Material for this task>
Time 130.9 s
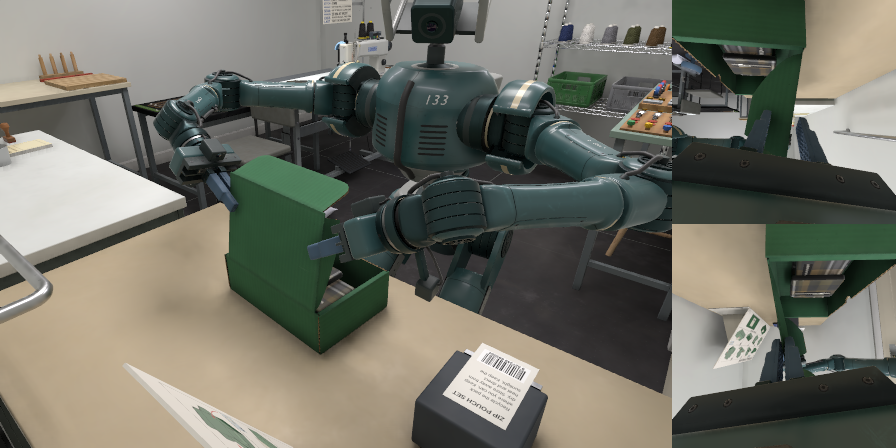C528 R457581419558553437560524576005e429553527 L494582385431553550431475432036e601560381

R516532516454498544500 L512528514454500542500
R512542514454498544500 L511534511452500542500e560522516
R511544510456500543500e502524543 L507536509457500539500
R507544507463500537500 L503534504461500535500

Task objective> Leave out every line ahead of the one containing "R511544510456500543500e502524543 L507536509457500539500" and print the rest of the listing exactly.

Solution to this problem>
R511544510456500543500e502524543 L507536509457500539500
R507544507463500537500 L503534504461500535500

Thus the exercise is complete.